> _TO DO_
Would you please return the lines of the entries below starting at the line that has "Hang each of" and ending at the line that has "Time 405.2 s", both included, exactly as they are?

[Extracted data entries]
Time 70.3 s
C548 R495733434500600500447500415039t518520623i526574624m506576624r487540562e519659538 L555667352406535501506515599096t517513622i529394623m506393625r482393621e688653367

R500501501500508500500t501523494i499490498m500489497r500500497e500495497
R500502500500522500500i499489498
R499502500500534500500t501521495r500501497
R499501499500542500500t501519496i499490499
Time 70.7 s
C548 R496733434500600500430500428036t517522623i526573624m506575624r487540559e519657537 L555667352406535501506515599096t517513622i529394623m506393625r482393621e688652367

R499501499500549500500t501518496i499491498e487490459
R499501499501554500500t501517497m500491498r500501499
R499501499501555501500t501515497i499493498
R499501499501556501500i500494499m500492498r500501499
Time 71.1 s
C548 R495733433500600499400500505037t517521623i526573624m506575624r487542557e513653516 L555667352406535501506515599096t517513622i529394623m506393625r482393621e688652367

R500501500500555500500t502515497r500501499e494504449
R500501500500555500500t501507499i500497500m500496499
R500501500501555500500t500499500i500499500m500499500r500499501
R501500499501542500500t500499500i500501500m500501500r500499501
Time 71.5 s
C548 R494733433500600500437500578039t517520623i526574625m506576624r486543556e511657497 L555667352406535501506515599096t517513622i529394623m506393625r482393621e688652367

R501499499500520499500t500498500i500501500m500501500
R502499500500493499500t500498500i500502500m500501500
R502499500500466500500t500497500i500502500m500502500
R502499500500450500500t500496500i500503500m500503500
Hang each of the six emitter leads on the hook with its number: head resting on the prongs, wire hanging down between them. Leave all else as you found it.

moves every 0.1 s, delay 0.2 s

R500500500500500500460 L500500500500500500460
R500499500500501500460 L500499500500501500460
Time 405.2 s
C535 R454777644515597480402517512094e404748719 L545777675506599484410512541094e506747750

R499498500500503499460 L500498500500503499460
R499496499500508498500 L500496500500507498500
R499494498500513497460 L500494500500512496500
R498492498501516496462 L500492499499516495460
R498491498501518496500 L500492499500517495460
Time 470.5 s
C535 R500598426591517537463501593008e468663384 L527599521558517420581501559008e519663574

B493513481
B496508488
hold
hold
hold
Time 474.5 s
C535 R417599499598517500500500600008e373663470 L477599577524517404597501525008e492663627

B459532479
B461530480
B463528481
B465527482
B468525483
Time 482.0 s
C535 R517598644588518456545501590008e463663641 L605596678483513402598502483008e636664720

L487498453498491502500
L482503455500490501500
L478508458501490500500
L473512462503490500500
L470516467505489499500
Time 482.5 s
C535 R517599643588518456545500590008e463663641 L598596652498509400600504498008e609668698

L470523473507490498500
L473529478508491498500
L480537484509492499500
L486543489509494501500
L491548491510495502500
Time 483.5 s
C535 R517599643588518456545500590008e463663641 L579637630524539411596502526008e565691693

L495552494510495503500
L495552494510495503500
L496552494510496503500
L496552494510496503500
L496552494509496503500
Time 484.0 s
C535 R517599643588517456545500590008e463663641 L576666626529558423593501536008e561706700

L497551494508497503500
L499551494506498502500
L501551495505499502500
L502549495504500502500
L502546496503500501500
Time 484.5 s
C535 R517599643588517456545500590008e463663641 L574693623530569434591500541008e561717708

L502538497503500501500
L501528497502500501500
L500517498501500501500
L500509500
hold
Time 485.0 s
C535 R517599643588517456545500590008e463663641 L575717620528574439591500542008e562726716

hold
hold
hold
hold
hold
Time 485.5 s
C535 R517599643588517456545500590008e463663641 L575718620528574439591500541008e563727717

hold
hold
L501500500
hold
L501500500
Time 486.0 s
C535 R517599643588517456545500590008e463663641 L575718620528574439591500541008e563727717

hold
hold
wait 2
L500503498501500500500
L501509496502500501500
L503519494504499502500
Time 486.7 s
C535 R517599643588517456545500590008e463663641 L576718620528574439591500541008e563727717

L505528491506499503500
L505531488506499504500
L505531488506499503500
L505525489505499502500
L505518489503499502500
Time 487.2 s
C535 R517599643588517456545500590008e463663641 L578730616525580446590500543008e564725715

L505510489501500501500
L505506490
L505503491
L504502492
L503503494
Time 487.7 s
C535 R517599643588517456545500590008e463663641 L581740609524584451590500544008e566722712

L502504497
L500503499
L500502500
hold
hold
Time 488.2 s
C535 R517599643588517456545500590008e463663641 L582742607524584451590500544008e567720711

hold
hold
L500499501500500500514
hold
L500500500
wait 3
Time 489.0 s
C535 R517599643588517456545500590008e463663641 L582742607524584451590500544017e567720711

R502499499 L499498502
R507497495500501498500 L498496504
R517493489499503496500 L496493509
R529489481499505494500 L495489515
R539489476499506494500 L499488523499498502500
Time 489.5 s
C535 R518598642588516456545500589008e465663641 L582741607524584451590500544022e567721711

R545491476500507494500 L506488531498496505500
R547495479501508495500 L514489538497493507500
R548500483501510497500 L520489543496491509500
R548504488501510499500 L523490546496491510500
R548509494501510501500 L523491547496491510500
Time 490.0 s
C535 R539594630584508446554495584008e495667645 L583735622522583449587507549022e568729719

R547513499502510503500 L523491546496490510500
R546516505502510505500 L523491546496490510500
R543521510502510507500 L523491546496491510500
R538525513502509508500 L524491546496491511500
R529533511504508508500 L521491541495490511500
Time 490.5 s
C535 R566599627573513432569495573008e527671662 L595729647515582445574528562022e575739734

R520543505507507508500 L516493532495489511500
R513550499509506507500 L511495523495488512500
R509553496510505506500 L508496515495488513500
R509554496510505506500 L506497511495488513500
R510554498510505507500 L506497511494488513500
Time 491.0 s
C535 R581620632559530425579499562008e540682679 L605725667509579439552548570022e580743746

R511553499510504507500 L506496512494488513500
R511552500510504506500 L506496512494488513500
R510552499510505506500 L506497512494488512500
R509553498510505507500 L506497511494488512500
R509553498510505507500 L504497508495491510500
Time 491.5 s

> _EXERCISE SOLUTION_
Hang each of the six emitter leads on the hook with its number: head resting on the prongs, wire hanging down between them. Leave all else as you found it.

moves every 0.1 s, delay 0.2 s

R500500500500500500460 L500500500500500500460
R500499500500501500460 L500499500500501500460
Time 405.2 s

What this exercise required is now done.